Today’s plan:
- Secondary source presentations
- Jarratt’s explication of sophistry
- Vitanza’s response to Jarratt / his explication of Gorgias
- Let’s spend some time with Zizek. And maybe Sloterdjik.
Secondary Source Presentations
Tonight we have presentations from Elizabeth and Jon.
Jarratt’s Explication of Sophistry, Vitanza’s Response to Jarratt, and Vitanza’s Characterization of Gorgias
A few things to which we might want to pay attention:
- Jarratt’s “lumping together of Plato and Aristotle” (xvi-xviii, xxii, big swipe at Aristotle–but is it fair? 47, 64)
- Jarratt defining rhetoric/sophistry (14, 25, 64, 77) (on the diff between rhet and phil 3, 10*, 22*)
- Jarratt on the relation between deconstruction, sophistry, and feminism (xxiii, 65–see below, 67-69 feminism and agonism)
- Jarratt on why sophistry isn’t “today’s liberal, consensus-based politics” (in anticipation of Vitanza) (vviv)
- What I call Jarratt’s “invested reading” (10, 25, characterization of Protogoras 50)
- What does Jarratt mean by “antithesis” and “parataxis”? (20-21, 28)
- Jarratt’s critique of Ong (31-36)
- Jarratt’s explication of nomos (etymology 41, def 41-42, not “custom” 51, 60, 74)
- Jarratt’s explication of Gorgias, logos, and apate (54-56*)
Thanks to Stephanie, let me suggest that there is a critical difference between these two analogies:
- Plato:sophists::Partriarchy:feminists
- Platonism:sophistry::Patriarchy:feminism
While we might problematize Jarratt’s equating feminism and sophistry, I want to suggest that she is working from the second of these anaologies, and that she is asking a question: why did Platonism fear sophistry? Why does it consider it so dangerous? And, if Platonism did consider sophistry so dangerous, and if one accepts Platonism as phallologocentric (and, as such, the underlying foundation for patriarchy), then we should mine sophistry for ideas and tools that so frightened Platonism.
Why does Jarratt see Gorgias’s idea of logos as central to dismantling the Platonic / Aristotlian rhetoric she articulates?
Vitanza’s Reading of Jarratt / Gorgias
I want to address Vitanza by first turning to the work of D. Diane Davis.
I hope our discussion of Jarratt and Vitanza highlights the Question of negative essentializing and terminology. This is a central question initiated by postmodernism, one that troubles identity politics. My own response to this, shaped by my reading of Levinas and the inevitability of violence, would be to say that the Question doesn’t have to have a right answer, but we need to be aware that every answer is wrong. Jarratt offers us something similar (pg. 69). Vitanza would have us work to construct a world without violence. Jarratt, Levinas, and myself would like to live in a world without violence, but don’t believe such an Ideal is realizable. Vitanza would argue that our skepticism only ensures the (re)cycle of violence.
And I think this is a nice transition into our reading in Latour next week, particularly the passages from Politics of Nature (and I need to prep this a bit).
Zizek, Sloterdjik, Diogenes, Cynicism, and Kynicism
This morning, while in the midst of preparing for class, I checked facebook.
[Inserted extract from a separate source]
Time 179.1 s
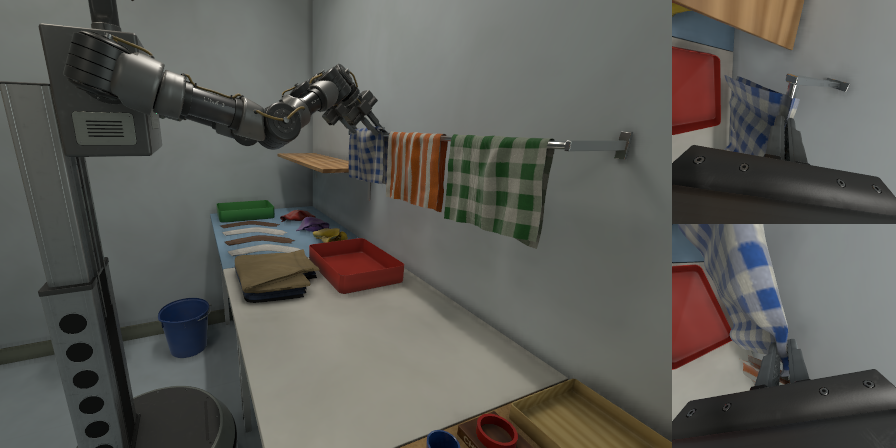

And on the facebook I came across an interview with Slavoj Zizek. I want to visit this text tonight as a way of introducing another set of ideas, another way of inhabiting nomos–one that doesn’t necessarily work toward paideia, but one that shares a skepticism toward Idealism (whether the Idealism of Plato or Vitanza). I call this approach to rhetoric kynicism, drawing on Sloterdjik’s deployment of the term, thought I seek to take it to a different place. Sloterdjik’s notion sounds very close to the kind of Gorgian laughter that Vitanza seeks to evoke, a laughter that attempts to shatter closed systems and polished truths. I’m more interested in kynicism in terms of everyday action, movement, smiles, and chuckles.
I am interested in this piece by Zizek, and by Sloterdjik’s recent work (You Must Change Your Life) precisely because they challenge my perspective (that small, daily changes can have larger impacts). They would argue that I have been tricked into believing in personal accountability! The first Socratic trap! Rather, they argue that the Socratic/Modern/Neoliberal emphasis on personal responsibility is itself a deflection away from social commitment.
Homework
Read McComiskey, introduction and chapters 1 and 2 (all the material dealing with Plato). Read Latour, re-read the chapters from Pandora’s Hope and selections from chapter one and chapter four of Politics of Nature.